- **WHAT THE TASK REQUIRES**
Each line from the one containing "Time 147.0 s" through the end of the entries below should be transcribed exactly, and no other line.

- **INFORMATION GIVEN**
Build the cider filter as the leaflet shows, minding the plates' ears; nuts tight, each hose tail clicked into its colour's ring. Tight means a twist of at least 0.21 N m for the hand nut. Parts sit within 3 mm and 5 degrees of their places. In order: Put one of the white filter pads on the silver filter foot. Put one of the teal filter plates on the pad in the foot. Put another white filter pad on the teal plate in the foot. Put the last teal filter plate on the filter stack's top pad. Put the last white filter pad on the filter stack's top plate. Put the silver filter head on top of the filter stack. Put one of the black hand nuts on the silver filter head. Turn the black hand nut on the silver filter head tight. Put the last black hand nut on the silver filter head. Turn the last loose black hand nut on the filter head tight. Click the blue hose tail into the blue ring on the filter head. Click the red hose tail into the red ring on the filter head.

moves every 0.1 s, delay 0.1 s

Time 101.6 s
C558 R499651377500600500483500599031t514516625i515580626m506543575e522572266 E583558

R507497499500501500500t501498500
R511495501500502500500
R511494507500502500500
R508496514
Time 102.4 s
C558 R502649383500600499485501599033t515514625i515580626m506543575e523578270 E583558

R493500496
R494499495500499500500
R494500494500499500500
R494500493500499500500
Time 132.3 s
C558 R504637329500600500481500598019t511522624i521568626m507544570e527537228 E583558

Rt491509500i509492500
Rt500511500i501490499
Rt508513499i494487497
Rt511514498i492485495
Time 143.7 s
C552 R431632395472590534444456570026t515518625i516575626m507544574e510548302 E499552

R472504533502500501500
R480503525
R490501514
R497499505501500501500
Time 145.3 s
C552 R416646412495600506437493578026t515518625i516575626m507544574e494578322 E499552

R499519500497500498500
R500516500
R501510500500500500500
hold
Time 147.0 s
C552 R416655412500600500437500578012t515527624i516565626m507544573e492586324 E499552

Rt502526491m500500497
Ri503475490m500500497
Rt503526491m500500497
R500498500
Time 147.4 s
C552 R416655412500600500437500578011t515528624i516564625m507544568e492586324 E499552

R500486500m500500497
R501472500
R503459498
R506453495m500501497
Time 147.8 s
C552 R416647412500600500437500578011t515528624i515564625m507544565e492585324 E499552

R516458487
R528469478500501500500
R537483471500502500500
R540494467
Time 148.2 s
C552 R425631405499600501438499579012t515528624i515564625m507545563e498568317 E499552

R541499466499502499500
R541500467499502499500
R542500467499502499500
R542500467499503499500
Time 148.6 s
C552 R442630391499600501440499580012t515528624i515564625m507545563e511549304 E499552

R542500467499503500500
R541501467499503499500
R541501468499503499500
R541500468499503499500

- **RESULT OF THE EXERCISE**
Time 147.0 s
C552 R416655412500600500437500578012t515527624i516565626m507544573e492586324 E499552

Rt502526491m500500497
Ri503475490m500500497
Rt503526491m500500497
R500498500
Time 147.4 s
C552 R416655412500600500437500578011t515528624i516564625m507544568e492586324 E499552

R500486500m500500497
R501472500
R503459498
R506453495m500501497
Time 147.8 s
C552 R416647412500600500437500578011t515528624i515564625m507544565e492585324 E499552

R516458487
R528469478500501500500
R537483471500502500500
R540494467
Time 148.2 s
C552 R425631405499600501438499579012t515528624i515564625m507545563e498568317 E499552

R541499466499502499500
R541500467499502499500
R542500467499502499500
R542500467499503499500
Time 148.6 s
C552 R442630391499600501440499580012t515528624i515564625m507545563e511549304 E499552

R542500467499503500500
R541501467499503499500
R541501468499503499500
R541500468499503499500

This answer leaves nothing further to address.